Континент становился заметным и в мировой экономике, хотя по большей части как источник сырья и продовольствия для Соединенных Штатов и поле деятельности транснациональных корпораций. В 1960 г. на долю США приходился 81 % иностранных инвестиций в латиноамериканские страны, Британии – 13 %. Бизнес-империя Рокфеллеров контролировала производство сахара и производство никеля на Кубе; Морганы – финансы, электроэнергетику, связь, производство сигар на той же Кубе, энергетику, телефонную сеть, медные рудники в Чили; Меллоны – чилийские железорудные месторождения и т. д. «Юнайтед фрут компани» владела миллионами акров лучших сельхозугодий на Кубе, в Гватемале, Гондурасе, Коста-Рике, Панаме, Эквадоре, Колумбии, Гаити, Никарагуа, Доминикане и Ямайке. Крупными акционерами «Юнайтед фрут» выступали и высшие руководители США, включая обоих братьев Даллесов – государственного секретаря и директора ЦРУ.

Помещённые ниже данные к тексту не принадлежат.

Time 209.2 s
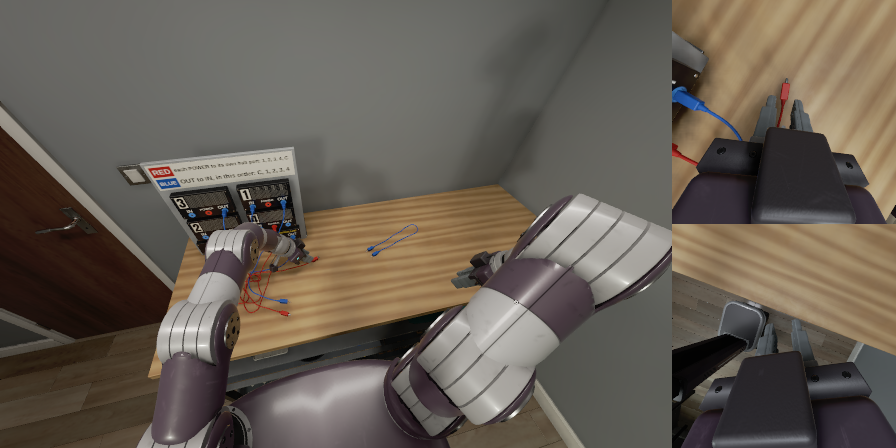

«Неудивительно, что любая попытка латиноамериканских государств поставить под свой контроль природные ресурсы и тем самым ограничить доходы иностранного капитала и нейтрализовать сотрудничавшие с ним местные политические силы приводила к общенациональным конфликтам, революциям и переворотам, в которых внешний фактор часто играл решающую роль»[221], – пишет латиноамериканист Евгений Александрович Ларин.

Когда в Гватемале к власти на выборах пришел леворадикальный политик полковник Хакобо Арбенс и был принят закон, по которому «Юнайтед фрут» потеряла 1,4 млн. акров земли, перешедших 138 тысячам крестьянских семей, США приравняли этот акт к объявлению войны. Правительство Арбенса было объявлено коммунистическим и представляющим угрозу континентальной безопасности. «В 1954 году мы раскрыли тайные транспорты оружия из Чехословакии в Гватемалу, – утверждал Аллен Даллес. – При этом суда были буквально набиты до отказа. Это был сигнал, и достаточно острый, что Советы оказывают массированную военную помощь коммунистическому режиму в латиноамериканской стране, расположенной недалеко от наших южных границ»[222]. В соседних Гондурасе и Никарагуа американцы организовали «армию освобождения» во главе с К. Кастильо Армасом, которая вторглась на территорию Гватемалы. Арбенс и его сторонники были вынуждены покинуть страну.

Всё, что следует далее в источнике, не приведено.